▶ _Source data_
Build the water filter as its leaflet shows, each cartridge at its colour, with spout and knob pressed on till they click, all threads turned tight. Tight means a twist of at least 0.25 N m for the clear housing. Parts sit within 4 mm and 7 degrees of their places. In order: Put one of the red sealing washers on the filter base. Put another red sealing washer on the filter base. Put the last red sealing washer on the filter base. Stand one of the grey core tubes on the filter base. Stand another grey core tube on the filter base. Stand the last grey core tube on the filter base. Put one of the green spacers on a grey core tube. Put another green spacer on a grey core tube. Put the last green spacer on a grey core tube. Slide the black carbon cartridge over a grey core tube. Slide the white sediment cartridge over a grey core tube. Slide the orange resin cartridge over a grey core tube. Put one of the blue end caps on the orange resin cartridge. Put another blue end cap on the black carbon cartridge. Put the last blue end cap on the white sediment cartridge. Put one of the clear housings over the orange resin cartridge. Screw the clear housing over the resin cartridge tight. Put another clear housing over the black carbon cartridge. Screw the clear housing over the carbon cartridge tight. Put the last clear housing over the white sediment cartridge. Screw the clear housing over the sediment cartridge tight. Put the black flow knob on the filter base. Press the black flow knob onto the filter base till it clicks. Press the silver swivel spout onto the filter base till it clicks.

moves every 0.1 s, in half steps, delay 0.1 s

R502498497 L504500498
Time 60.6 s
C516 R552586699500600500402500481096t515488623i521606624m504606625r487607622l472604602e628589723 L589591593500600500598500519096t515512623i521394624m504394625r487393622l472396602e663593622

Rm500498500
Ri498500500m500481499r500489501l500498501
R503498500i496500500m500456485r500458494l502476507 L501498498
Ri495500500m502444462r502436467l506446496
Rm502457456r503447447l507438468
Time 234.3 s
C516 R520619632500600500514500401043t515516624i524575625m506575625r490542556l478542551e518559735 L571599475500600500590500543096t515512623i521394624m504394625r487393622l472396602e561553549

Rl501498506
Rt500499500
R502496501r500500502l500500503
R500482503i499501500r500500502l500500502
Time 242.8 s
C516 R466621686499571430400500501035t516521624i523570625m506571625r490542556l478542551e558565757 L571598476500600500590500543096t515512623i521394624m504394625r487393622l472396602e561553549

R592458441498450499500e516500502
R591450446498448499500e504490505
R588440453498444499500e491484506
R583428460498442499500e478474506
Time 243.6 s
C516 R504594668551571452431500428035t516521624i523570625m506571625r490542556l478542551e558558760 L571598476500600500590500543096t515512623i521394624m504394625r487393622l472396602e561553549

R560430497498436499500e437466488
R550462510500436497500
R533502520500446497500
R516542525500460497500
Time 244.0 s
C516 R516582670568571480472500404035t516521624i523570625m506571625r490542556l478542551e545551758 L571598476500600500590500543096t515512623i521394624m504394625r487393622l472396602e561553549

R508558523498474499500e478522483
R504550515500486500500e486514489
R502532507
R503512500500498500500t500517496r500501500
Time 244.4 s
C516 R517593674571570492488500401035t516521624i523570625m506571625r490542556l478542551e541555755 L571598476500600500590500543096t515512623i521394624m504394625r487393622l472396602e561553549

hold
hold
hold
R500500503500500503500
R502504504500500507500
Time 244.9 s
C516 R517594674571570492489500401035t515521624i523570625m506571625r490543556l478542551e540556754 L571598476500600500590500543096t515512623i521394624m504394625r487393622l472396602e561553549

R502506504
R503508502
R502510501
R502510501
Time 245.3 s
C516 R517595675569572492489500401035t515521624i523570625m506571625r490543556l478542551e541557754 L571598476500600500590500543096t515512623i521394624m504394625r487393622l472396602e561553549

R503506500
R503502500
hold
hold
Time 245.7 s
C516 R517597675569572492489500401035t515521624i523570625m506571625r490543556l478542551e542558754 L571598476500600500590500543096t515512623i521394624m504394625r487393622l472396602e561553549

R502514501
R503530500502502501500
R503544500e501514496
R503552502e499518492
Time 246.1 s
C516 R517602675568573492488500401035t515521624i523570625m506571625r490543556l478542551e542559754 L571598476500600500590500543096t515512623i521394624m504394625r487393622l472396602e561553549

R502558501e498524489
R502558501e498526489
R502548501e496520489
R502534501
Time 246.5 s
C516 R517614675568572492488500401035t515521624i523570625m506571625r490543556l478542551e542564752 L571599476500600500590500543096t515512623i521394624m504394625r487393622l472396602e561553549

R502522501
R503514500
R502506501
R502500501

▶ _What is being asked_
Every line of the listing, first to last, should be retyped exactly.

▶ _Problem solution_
Build the water filter as its leaflet shows, each cartridge at its colour, with spout and knob pressed on till they click, all threads turned tight. Tight means a twist of at least 0.25 N m for the clear housing. Parts sit within 4 mm and 7 degrees of their places. In order: Put one of the red sealing washers on the filter base. Put another red sealing washer on the filter base. Put the last red sealing washer on the filter base. Stand one of the grey core tubes on the filter base. Stand another grey core tube on the filter base. Stand the last grey core tube on the filter base. Put one of the green spacers on a grey core tube. Put another green spacer on a grey core tube. Put the last green spacer on a grey core tube. Slide the black carbon cartridge over a grey core tube. Slide the white sediment cartridge over a grey core tube. Slide the orange resin cartridge over a grey core tube. Put one of the blue end caps on the orange resin cartridge. Put another blue end cap on the black carbon cartridge. Put the last blue end cap on the white sediment cartridge. Put one of the clear housings over the orange resin cartridge. Screw the clear housing over the resin cartridge tight. Put another clear housing over the black carbon cartridge. Screw the clear housing over the carbon cartridge tight. Put the last clear housing over the white sediment cartridge. Screw the clear housing over the sediment cartridge tight. Put the black flow knob on the filter base. Press the black flow knob onto the filter base till it clicks. Press the silver swivel spout onto the filter base till it clicks.

moves every 0.1 s, in half steps, delay 0.1 s

R502498497 L504500498
Time 60.6 s
C516 R552586699500600500402500481096t515488623i521606624m504606625r487607622l472604602e628589723 L589591593500600500598500519096t515512623i521394624m504394625r487393622l472396602e663593622

Rm500498500
Ri498500500m500481499r500489501l500498501
R503498500i496500500m500456485r500458494l502476507 L501498498
Ri495500500m502444462r502436467l506446496
Rm502457456r503447447l507438468
Time 234.3 s
C516 R520619632500600500514500401043t515516624i524575625m506575625r490542556l478542551e518559735 L571599475500600500590500543096t515512623i521394624m504394625r487393622l472396602e561553549

Rl501498506
Rt500499500
R502496501r500500502l500500503
R500482503i499501500r500500502l500500502
Time 242.8 s
C516 R466621686499571430400500501035t516521624i523570625m506571625r490542556l478542551e558565757 L571598476500600500590500543096t515512623i521394624m504394625r487393622l472396602e561553549

R592458441498450499500e516500502
R591450446498448499500e504490505
R588440453498444499500e491484506
R583428460498442499500e478474506
Time 243.6 s
C516 R504594668551571452431500428035t516521624i523570625m506571625r490542556l478542551e558558760 L571598476500600500590500543096t515512623i521394624m504394625r487393622l472396602e561553549

R560430497498436499500e437466488
R550462510500436497500
R533502520500446497500
R516542525500460497500
Time 244.0 s
C516 R516582670568571480472500404035t516521624i523570625m506571625r490542556l478542551e545551758 L571598476500600500590500543096t515512623i521394624m504394625r487393622l472396602e561553549

R508558523498474499500e478522483
R504550515500486500500e486514489
R502532507
R503512500500498500500t500517496r500501500
Time 244.4 s
C516 R517593674571570492488500401035t516521624i523570625m506571625r490542556l478542551e541555755 L571598476500600500590500543096t515512623i521394624m504394625r487393622l472396602e561553549

hold
hold
hold
R500500503500500503500
R502504504500500507500
Time 244.9 s
C516 R517594674571570492489500401035t515521624i523570625m506571625r490543556l478542551e540556754 L571598476500600500590500543096t515512623i521394624m504394625r487393622l472396602e561553549

R502506504
R503508502
R502510501
R502510501
Time 245.3 s
C516 R517595675569572492489500401035t515521624i523570625m506571625r490543556l478542551e541557754 L571598476500600500590500543096t515512623i521394624m504394625r487393622l472396602e561553549

R503506500
R503502500
hold
hold
Time 245.7 s
C516 R517597675569572492489500401035t515521624i523570625m506571625r490543556l478542551e542558754 L571598476500600500590500543096t515512623i521394624m504394625r487393622l472396602e561553549

R502514501
R503530500502502501500
R503544500e501514496
R503552502e499518492
Time 246.1 s
C516 R517602675568573492488500401035t515521624i523570625m506571625r490543556l478542551e542559754 L571598476500600500590500543096t515512623i521394624m504394625r487393622l472396602e561553549

R502558501e498524489
R502558501e498526489
R502548501e496520489
R502534501
Time 246.5 s
C516 R517614675568572492488500401035t515521624i523570625m506571625r490543556l478542551e542564752 L571599476500600500590500543096t515512623i521394624m504394625r487393622l472396602e561553549

R502522501
R503514500
R502506501
R502500501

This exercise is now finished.